S10

Forecasting and making decisions under uncertainty: ensemble approaches, evaluation methods and lessons learnt from post-event analyses
Convener: Shaun Harrigan | Co-Conveners: James Bennett, Marie-Amélie Boucher, Céline Cattoën-Gilbert, Fernando Mainardi Fan, Ilias Pechlivanidis, Maria-Helena Ramos, Paolo Reggiani

Forecasting plays a key role in decision making. This may concern users dealing with both risk assessment of extremes (floods, droughts) and water resources management, and involves several scales in time (hours to weeks or months ahead) and space (global to local forecasts). A large number of operational applications may benefit from hydrological forecasting systems that include uncertainty quantification and issue reliable and accurate forecasts.
This session explores the interconnections between ensemble hydro-meteorological forecast techniques and decision making under uncertainty, with applications such as (but not limited to) communication of flood warning, drought risk assessment, reservoir control and operation planning, water use planning among multiple users, hydropower production, fluvial transportation, agricultural and food production management.

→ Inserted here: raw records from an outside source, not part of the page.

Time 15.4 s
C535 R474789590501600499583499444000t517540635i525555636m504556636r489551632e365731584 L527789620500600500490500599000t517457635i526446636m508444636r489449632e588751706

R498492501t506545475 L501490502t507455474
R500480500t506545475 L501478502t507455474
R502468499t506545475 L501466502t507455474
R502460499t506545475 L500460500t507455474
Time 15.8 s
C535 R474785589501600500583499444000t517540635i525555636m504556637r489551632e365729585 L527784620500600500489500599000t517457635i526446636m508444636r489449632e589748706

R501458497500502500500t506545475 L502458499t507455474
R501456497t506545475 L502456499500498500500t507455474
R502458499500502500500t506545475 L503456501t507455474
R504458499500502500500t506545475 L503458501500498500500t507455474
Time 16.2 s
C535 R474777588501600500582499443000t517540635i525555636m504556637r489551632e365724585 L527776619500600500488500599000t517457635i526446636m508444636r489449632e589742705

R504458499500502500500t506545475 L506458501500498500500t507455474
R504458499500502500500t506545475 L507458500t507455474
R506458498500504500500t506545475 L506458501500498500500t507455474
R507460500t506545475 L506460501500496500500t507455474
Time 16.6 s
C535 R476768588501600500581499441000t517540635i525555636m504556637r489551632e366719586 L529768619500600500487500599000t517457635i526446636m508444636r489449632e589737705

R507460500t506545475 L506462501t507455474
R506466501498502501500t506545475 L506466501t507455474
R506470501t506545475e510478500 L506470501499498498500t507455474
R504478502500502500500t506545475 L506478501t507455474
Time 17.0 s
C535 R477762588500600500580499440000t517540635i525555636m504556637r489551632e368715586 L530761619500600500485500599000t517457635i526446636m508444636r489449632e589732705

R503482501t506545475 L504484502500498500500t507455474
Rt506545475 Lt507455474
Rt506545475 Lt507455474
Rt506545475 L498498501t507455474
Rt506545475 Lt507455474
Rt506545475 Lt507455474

Contributions are particularly welcome on:
• understanding and quantifying sources of uncertainty and predictability for decision-making;
• real-time (or near real-time) approaches for ensemble data assimilation, NWP preprocessing, seamless forecasting, multi-model combinations, sub-selection of ensemble sets and hydrological post-processing;
• the challenges of effective communication of hydrometeorological forecasts and the visualisation of their uncertainty and skill;
• the challenges of transferring science into operational practices;
• improving the engagement of users in the definition and development of novel operational forecasts products and services;
• verification of ensemble forecasts, in particular methods tailored to decision makers.
• The session is organized under the auspices of the HEPEX (www.hepex.org) initiative, which brings together a community of practice in hydrological ensemble predictions to foster scientific developments necessary to improve the skill of probabilistic hydrological predictions and their use in operational contexts.